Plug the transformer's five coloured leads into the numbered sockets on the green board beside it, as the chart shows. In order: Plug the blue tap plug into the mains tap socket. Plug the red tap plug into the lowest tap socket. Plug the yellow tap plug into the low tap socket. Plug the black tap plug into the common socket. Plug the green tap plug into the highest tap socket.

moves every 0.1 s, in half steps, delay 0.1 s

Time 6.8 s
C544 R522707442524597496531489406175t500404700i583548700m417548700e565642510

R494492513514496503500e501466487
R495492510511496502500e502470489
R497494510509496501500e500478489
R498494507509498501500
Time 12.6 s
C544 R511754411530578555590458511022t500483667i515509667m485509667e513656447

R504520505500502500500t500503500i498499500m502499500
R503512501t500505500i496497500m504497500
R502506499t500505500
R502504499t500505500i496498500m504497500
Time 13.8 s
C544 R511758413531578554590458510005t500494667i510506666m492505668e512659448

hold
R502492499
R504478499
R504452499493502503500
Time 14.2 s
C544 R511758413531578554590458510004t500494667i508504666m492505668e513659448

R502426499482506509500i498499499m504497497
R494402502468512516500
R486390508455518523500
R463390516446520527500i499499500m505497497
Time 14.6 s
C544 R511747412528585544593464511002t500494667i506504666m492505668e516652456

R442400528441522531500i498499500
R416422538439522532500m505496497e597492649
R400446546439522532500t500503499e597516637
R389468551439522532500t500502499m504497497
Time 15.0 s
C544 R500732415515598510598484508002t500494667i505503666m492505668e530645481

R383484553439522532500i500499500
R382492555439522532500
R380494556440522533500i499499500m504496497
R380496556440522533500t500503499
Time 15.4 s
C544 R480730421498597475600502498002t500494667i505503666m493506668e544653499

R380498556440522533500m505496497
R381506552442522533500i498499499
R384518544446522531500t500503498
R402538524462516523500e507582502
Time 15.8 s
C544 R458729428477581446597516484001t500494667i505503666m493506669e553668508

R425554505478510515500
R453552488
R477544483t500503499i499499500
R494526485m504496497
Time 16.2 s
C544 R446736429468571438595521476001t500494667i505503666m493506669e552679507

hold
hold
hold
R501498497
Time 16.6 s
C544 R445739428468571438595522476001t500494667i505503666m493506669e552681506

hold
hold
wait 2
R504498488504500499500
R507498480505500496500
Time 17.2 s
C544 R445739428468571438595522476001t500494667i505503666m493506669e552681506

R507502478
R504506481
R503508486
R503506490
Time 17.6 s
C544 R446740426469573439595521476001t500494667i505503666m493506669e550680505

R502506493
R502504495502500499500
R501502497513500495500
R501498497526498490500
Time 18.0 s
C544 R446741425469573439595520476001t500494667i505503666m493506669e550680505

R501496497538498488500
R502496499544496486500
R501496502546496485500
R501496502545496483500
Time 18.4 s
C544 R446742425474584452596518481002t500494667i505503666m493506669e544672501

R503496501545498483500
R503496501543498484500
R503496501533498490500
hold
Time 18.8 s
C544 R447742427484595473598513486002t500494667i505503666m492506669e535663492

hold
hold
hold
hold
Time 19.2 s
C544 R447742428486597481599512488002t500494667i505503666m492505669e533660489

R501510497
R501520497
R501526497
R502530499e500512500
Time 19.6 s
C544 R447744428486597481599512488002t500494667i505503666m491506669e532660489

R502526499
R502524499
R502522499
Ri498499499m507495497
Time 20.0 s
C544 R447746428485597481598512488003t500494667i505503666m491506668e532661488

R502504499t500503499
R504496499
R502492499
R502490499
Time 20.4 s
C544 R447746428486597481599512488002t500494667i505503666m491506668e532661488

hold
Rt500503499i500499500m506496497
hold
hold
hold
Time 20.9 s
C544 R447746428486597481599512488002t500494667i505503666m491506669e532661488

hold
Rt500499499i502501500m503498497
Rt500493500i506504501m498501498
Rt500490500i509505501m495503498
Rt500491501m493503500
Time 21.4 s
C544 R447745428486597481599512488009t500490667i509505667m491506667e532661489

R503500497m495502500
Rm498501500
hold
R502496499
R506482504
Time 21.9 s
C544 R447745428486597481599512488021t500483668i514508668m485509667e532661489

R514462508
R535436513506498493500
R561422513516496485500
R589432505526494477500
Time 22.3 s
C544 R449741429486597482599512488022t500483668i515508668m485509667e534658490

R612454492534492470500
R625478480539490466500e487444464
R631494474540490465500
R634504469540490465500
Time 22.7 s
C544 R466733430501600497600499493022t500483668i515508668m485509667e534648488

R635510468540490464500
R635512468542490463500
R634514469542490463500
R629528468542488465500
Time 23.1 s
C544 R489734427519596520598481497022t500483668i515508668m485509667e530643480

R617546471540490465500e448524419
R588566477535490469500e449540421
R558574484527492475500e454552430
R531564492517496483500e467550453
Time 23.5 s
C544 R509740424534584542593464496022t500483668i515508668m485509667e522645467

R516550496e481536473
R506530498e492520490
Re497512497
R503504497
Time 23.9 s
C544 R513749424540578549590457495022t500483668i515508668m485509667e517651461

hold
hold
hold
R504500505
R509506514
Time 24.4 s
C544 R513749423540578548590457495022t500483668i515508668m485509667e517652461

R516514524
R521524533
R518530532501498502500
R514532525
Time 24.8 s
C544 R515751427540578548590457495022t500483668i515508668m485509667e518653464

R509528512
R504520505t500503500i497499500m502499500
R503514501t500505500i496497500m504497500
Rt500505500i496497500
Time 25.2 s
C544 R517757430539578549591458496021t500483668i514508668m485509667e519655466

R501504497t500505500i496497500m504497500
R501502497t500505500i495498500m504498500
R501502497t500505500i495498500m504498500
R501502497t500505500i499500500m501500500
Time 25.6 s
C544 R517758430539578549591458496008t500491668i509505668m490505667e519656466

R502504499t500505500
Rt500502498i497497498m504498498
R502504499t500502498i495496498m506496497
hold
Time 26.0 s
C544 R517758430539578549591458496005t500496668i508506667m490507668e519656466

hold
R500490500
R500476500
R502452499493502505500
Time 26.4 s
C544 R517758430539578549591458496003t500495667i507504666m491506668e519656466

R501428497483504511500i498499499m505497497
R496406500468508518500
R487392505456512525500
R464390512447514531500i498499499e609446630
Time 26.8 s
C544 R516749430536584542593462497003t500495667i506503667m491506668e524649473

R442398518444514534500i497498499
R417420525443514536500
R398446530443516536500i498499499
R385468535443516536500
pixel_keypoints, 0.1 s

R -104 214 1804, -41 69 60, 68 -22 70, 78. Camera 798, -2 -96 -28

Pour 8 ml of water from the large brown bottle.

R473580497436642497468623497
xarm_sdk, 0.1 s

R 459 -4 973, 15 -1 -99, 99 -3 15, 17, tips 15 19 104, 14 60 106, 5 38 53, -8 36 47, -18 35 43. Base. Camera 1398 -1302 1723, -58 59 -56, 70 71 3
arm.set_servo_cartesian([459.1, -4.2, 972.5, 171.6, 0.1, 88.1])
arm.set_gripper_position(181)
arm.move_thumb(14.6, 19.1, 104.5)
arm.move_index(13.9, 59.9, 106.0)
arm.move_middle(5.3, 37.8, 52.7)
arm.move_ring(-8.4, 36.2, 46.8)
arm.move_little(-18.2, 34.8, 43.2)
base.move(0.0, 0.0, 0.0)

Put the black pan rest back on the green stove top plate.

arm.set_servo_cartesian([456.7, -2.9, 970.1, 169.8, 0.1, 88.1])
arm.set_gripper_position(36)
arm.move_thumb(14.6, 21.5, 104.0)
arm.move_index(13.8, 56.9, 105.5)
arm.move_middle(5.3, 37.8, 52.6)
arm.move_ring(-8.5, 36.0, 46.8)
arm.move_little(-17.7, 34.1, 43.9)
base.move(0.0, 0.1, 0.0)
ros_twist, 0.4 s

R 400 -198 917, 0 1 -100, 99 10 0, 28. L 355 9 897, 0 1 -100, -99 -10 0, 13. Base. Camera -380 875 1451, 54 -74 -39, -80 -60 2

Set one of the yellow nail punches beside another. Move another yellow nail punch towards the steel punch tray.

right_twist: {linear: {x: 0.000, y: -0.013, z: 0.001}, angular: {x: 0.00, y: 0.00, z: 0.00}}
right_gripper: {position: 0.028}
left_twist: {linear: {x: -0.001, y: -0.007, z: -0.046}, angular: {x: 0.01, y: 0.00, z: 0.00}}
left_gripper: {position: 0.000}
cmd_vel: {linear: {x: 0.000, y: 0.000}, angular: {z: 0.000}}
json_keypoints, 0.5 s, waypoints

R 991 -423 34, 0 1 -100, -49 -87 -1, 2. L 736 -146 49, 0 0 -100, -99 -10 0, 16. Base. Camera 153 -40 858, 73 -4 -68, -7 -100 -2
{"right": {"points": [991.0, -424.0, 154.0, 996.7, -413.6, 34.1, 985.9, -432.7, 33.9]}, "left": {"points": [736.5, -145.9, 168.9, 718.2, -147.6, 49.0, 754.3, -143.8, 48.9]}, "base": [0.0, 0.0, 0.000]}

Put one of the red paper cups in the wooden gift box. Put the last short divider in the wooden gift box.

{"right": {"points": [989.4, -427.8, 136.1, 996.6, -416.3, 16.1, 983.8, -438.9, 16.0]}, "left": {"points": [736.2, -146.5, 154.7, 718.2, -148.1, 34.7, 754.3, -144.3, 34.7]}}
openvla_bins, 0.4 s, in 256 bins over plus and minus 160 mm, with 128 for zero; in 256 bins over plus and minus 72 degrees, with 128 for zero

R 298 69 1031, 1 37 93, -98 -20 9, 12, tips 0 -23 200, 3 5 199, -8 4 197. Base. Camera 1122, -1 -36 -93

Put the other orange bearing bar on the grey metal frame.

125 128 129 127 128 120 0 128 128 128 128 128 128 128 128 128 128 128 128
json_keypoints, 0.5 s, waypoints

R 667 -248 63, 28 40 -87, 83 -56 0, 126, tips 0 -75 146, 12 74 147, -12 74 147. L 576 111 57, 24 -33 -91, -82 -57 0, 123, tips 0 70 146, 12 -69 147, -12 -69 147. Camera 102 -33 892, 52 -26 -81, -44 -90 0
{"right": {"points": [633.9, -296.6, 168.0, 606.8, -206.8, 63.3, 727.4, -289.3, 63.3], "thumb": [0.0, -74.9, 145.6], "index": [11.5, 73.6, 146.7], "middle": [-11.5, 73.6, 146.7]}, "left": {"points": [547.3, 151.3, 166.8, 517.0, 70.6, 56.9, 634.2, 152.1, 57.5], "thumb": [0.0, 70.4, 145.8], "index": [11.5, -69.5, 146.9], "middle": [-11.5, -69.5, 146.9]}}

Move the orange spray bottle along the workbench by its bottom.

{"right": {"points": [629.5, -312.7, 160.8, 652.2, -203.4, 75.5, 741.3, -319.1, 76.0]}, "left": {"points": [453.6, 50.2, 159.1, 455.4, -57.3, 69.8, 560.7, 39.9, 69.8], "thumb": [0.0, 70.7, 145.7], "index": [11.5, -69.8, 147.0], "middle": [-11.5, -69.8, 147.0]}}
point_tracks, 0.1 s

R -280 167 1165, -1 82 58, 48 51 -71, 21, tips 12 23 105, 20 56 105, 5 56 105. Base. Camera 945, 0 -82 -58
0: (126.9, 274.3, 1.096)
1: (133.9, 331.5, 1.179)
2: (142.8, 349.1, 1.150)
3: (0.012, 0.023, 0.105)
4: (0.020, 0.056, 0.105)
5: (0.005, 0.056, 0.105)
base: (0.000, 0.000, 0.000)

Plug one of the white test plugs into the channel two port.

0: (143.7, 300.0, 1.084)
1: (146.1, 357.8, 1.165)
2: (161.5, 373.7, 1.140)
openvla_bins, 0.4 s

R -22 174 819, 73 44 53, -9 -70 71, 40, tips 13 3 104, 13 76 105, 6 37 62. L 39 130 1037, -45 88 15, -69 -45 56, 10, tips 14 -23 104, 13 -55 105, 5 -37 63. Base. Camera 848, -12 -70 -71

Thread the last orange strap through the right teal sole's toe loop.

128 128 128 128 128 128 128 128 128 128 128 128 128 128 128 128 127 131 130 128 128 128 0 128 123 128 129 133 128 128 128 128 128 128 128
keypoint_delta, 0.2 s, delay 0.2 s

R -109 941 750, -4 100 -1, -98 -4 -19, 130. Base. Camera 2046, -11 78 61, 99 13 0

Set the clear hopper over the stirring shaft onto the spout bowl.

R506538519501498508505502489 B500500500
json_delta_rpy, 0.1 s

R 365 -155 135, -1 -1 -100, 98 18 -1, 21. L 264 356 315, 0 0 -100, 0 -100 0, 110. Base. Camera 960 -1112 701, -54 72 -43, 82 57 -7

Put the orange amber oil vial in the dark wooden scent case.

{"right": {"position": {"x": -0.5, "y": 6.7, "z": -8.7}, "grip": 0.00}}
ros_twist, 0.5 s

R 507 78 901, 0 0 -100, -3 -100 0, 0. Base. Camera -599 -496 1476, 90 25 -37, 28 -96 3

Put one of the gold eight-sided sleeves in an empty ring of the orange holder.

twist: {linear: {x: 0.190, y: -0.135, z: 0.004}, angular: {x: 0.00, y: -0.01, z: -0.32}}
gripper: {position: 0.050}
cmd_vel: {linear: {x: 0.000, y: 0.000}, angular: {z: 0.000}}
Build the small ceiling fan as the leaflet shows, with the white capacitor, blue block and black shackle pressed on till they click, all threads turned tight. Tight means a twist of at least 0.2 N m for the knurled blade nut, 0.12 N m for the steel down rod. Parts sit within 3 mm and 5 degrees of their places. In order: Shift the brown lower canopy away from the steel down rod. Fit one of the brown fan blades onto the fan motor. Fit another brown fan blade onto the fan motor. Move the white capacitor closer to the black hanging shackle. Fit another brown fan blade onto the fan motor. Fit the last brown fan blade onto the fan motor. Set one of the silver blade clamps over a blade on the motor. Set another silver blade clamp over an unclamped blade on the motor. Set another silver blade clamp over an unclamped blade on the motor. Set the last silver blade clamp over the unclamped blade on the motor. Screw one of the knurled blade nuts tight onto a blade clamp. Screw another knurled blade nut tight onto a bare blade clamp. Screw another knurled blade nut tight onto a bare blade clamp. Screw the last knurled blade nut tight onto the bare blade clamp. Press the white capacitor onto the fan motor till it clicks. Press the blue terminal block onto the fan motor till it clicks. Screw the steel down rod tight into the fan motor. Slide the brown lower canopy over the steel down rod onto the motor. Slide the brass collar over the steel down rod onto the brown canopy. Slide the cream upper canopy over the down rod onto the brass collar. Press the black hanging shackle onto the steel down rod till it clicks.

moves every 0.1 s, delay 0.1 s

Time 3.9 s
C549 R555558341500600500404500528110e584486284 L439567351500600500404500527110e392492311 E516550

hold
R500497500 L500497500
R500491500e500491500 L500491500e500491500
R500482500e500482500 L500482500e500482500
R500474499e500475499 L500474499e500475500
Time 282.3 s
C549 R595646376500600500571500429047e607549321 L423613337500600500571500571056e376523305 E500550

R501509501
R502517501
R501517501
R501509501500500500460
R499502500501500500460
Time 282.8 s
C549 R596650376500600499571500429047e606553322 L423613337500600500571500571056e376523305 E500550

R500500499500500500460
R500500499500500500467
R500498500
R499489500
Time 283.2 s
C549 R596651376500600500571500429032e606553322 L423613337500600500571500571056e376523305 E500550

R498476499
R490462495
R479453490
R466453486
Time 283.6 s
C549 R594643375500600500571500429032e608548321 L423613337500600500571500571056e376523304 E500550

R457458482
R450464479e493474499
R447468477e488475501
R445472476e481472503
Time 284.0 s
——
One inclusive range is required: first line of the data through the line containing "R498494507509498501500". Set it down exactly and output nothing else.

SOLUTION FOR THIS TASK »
Plug the transformer's five coloured leads into the numbered sockets on the green board beside it, as the chart shows. In order: Plug the blue tap plug into the mains tap socket. Plug the red tap plug into the lowest tap socket. Plug the yellow tap plug into the low tap socket. Plug the black tap plug into the common socket. Plug the green tap plug into the highest tap socket.

moves every 0.1 s, in half steps, delay 0.1 s

Time 6.8 s
C544 R522707442524597496531489406175t500404700i583548700m417548700e565642510

R494492513514496503500e501466487
R495492510511496502500e502470489
R497494510509496501500e500478489
R498494507509498501500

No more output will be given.